“It’s kind of like a teabag,” says Ann Kramer, chief executive of clinical biomaterials company Electrospinning, as she describes the breakthrough medical device she is working on, which could free diabetics from daily insulin injections.
Instead of tea leaves, the fine nanofibre mesh would hold insulin-producing pancreatic beta cells inside it — protecting them from being destroyed by the body’s immune system — while allowing insulin molecules to travel through the membrane, being released into the body as needed.
“It would be implanted, probably in the perineal cavity,” says Kramer, holding her fingers up to her stomach to demonstrate. “We would make it soft so you wouldn’t feel it when you bent over or moved.”
The aim would be for the implant to last for at least two years, possibly longer.
No more measuring sugar levels, no more injections. No more need to wear an insulin pump. The device, being developed by the Oxford-based startup, is still at least two years from any real human use, but has the potential to transform diabetes treatment.

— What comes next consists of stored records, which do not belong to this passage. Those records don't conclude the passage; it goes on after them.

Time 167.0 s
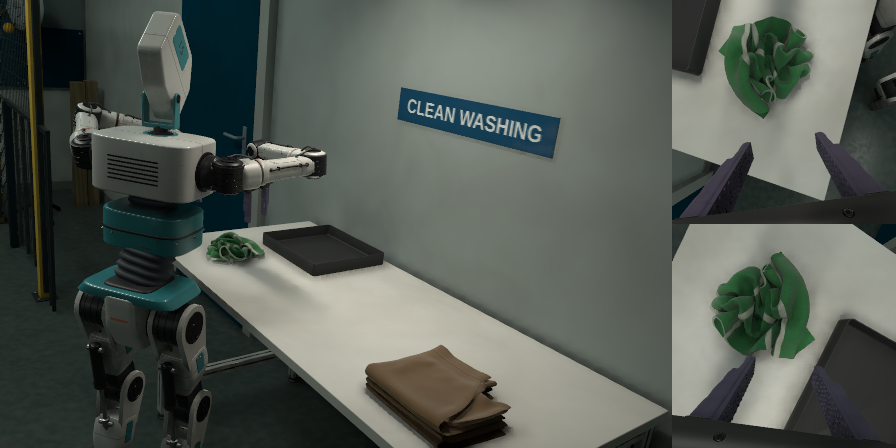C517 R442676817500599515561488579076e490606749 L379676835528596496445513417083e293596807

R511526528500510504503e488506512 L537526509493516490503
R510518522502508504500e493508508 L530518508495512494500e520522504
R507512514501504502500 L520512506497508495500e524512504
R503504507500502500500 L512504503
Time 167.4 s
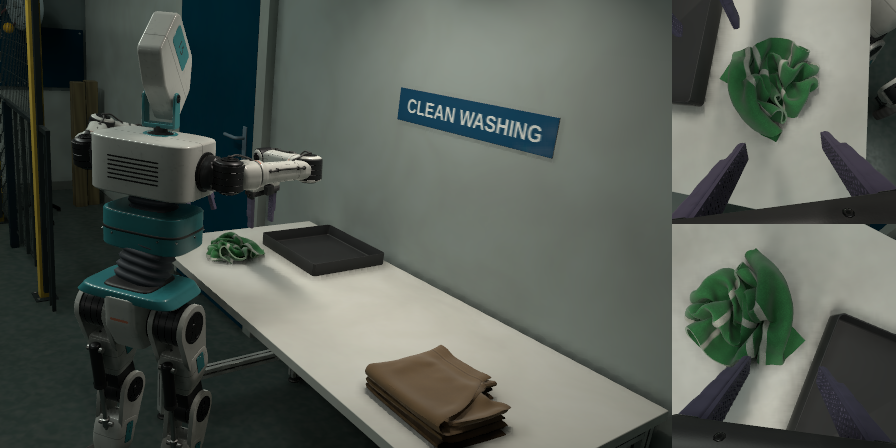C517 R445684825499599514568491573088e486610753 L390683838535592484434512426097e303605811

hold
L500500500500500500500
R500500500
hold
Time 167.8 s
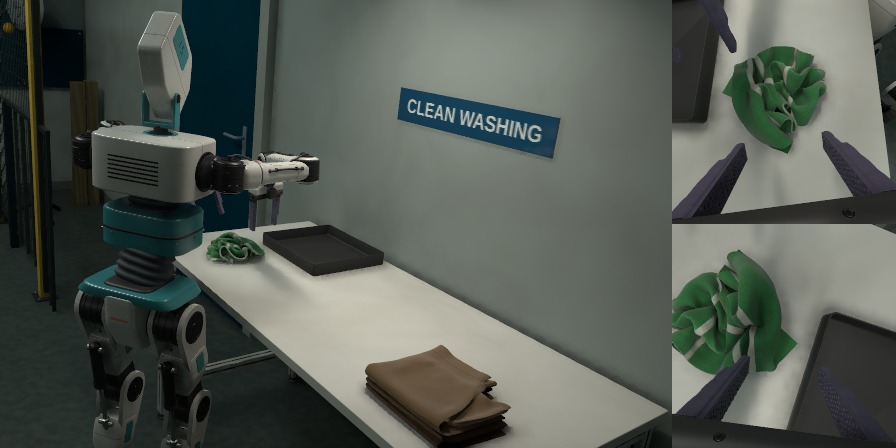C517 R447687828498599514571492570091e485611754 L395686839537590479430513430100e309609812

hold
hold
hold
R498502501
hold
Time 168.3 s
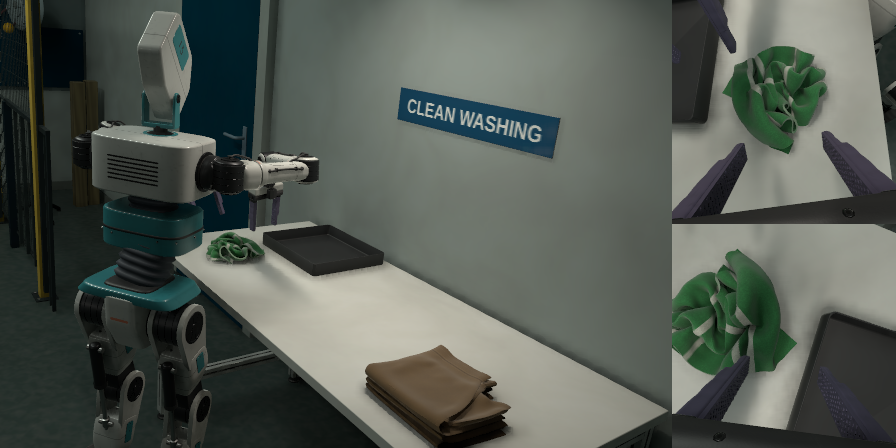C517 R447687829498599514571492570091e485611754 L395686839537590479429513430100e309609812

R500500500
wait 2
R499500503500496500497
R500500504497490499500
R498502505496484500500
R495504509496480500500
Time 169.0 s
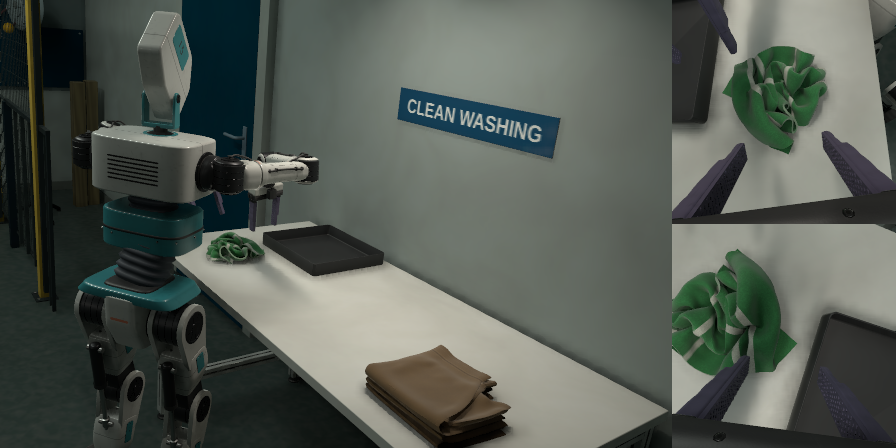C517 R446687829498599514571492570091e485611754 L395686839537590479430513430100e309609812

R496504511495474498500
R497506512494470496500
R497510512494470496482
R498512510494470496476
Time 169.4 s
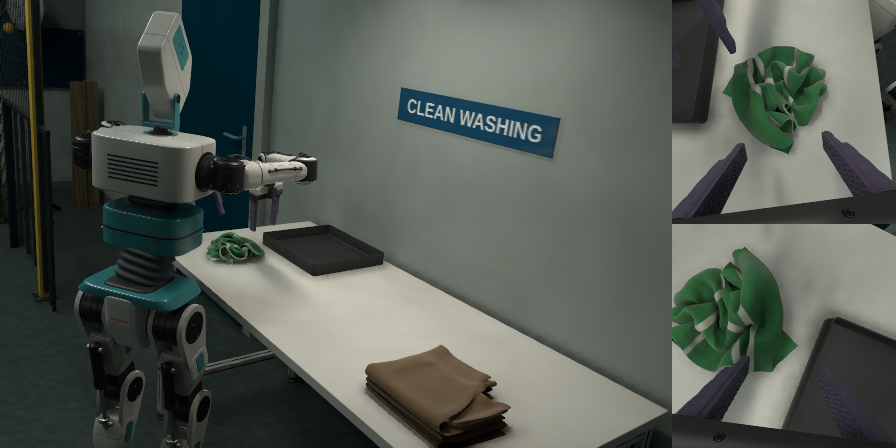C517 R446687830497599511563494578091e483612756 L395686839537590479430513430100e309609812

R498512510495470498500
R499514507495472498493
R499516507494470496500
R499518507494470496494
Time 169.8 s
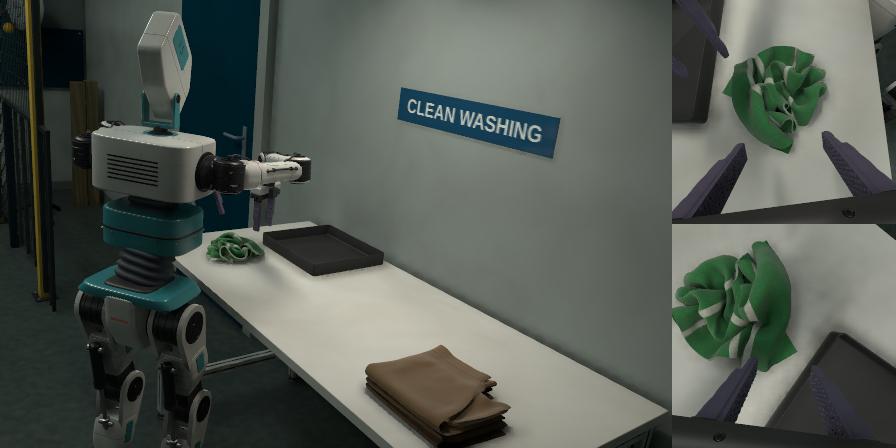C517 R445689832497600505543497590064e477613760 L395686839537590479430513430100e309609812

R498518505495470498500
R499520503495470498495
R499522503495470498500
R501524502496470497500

Diabetes affects around 422m people worldwide and is classed as an epidemic by the World Health Organisation. It is soon to be the seventh biggest cause of death worldwide. Yet a cure has so far eluded researchers.

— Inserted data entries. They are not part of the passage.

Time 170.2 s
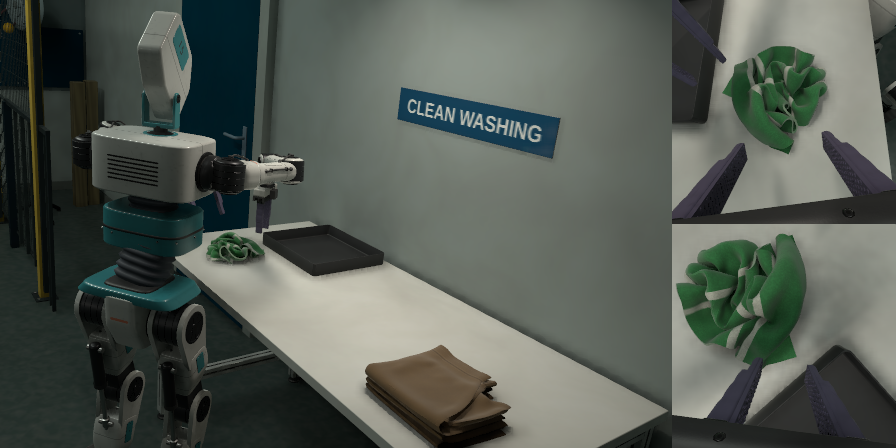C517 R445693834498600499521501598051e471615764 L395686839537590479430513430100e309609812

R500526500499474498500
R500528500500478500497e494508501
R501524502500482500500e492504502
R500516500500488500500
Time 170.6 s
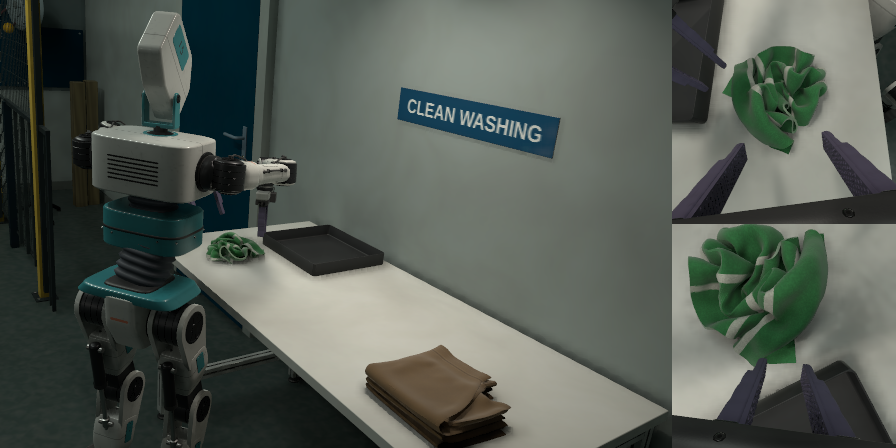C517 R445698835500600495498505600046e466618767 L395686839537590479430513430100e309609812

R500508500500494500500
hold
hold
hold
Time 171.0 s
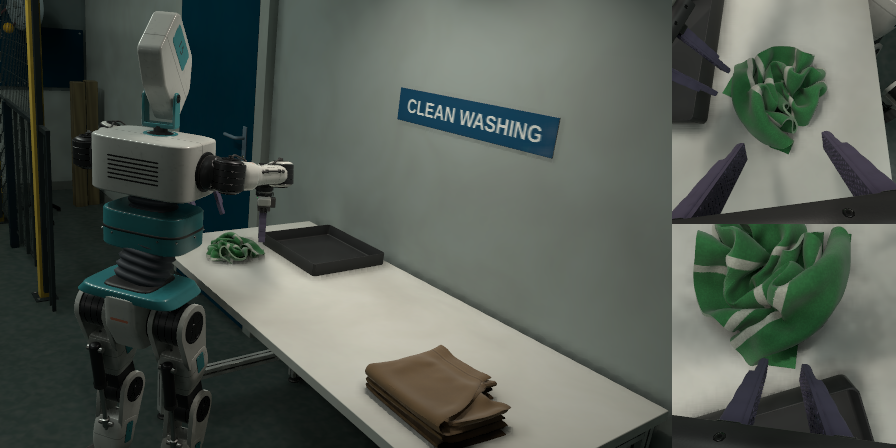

One of the new promising treatments for the disease is cell therapy, where the missing insulin-producing cells would be replaced by new ones. Already in 2016, the Diabetes Research Institute in the US succeeded in a cell transplant that allowed the 41-year-old male recipient, a Type 1 diabetic, to discontinue insulin treatment.
However, transplanting pancreatic cells has proven tricky as they tend to be attacked and destroyed by the immune system. Finding a way to effectively protect the beta cells, therefore, has become key to making cell therapy work.
US company ViaCyte is working on a similar protective device to shield transplanted cells, working with Gore, the company that makes Gore-Tex fabrics, to develop a protective shield. Other companies working on protective pouches include Canada’s Sernova, US company Sigilon Therapeutics and Danish pharma company Novo Nordisk.
Kramer believes that Electrospinning’s material, made out of nanofibres a 100th the thickness of a human hair, could be a good option for the protective casing. Nanofibres are already in many medical devices.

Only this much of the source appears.